By Lourdes O. Pilar, Researcher
PHILIPPINE international trade further contracted in July as trade activity remains subdued here and the rest of the world, the Philippine Statistics Authority (PSA) reported on Thursday.
Preliminary data from the PSA showed merchandise exports in July declined by 9.6% to $5.654 billion compared with a revised 12.5% fall in June and 4.8% growth recorded in July 2019.
The July result marked the fifth straight month of decline for exports, as well as the slowest decline this year after the double-digit decline that started in March.
Meanwhile, merchandise imports contracted for the 15th consecutive month in July by 24.4% to $7.481 billion, worsening from the year-on-year declines of 23.1% in June and 0.9% in July last year.
The trade deficit in July stood at $1.827 billion, lower than the $3.641-billion gap in the same month last year. This was, however, the biggest in four months, or since March’s shortfall of $2.368 billion.
The country’s total external trade in goods — the sum of export and import goods — was $13.134 billion in July, 18.6% down year on year. This brought the total trade in the seven-month period to $80.771 billion, nearly a fourth lower than the $105.725 billion a year ago.
For the seven months to July, exports fell by 16.4% to $34.135 billion, worse than the Development Budget Coordination Committee’s (DBCC) revised projection of a 16% fall for the year.
Meanwhile, the import bill declined by 28.1% to $46.636 billion, faster than the DBCC’s revised target of an 18% contraction for 2020.
Year to date, the trade balance amounted to a $12.501-billion deficit, narrower than the $24.066-billion trade gap in 2019’s comparable seven months.
Manufactured goods, which made up 83.8% of total sales in July, slid by 8.8% to $4.738 billion from $5.194 billion previously.
Electronics, which made up about 70% of manufactured goods and more than half of the total exported goods, declined by 2.6% to $3.351 billion in July, with semiconductors contributing $2.501 billion, down 1.8%.
Outbound shipments of agro-based products likewise shrank by 21.7% to $342.578 million, followed by forest products which fell by 6% to $29.240 million, and petroleum products which dropped by 92.2% to $258,710.
Bucking the trend were exports of mineral products, which rose 0.1% to $437.853 million.
On the import side, purchases of raw materials and intermediate goods, which made up 41% of the import total, declined by 14.8% to $3.066 billion in July.
Capital goods, comprising 31.5% of the total, fell by 29.8% to $2.358 billion.
Imports of consumer goods fell by 27.3% to $1.227 billion and mineral fuels, lubricant and related materials dropped by 36.2% to $746.962 million.
“The continuous contraction of exports and imports reflect the lethargy of both domestic and world economies due to the seemingly increasing rampage of the COVID-19 (coronavirus disease 2019) pandemic,” said University of Asia and the Pacific (UA&P) Senior Economist Cid L. Terosa in an e-mail.
In a statement, ING Bank N.V. Manila Senior Economist Nicholas Antonio T. Mapa said the severe contraction in major import commodities reflects “fading domestic demand with the economy in recession.”
The economy plunged into a recession as gross domestic product (GDP) fell by a record 16.5% in the second quarter. For the first half, the country’s GDP decline at 8.6%.
The country’s external trade, while a net negative contributor to the calculation of GDP growth, is still considered an essential growth component. This as exports and purchases of investment goods abroad such as capital goods and raw and intermediate materials are seen to contribute to growth in capital formation and government spending through its “Build, Build, Build” infrastructure program.
Mr.
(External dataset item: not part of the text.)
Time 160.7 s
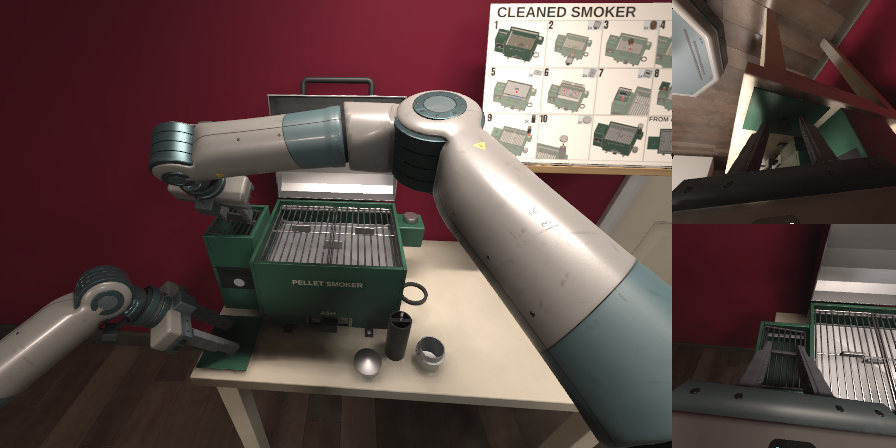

Mapa said the “sustained double-digit contraction” in capital goods and raw materials “point to fading potential output,” increasing the possibility that Philippine economic growth could slow in the next few years.
“The drop in trade performance will constrain economic growth by curtailing domestic production and income-earning activities,” UA&P’s Mr. Terosa said. Many exporters will find smaller and limited world markets while import-dependent industries will encounter some supply bottlenecks.”
“As long as domestic and world markets remain listless, trade performance will continue to be sluggish until the first quarter of next year. Trade activities may start to pick up after that,” he added.
In a phone interview, Philippine Exporters Confederation, Inc. President Sergio R. Ortiz-Luis, Jr. said that while it would be difficult to reverse the decline in exports this year, the recent “established trend” of slower year-on-year declines would hopefully make it possible for export performance to even out by the end of the year.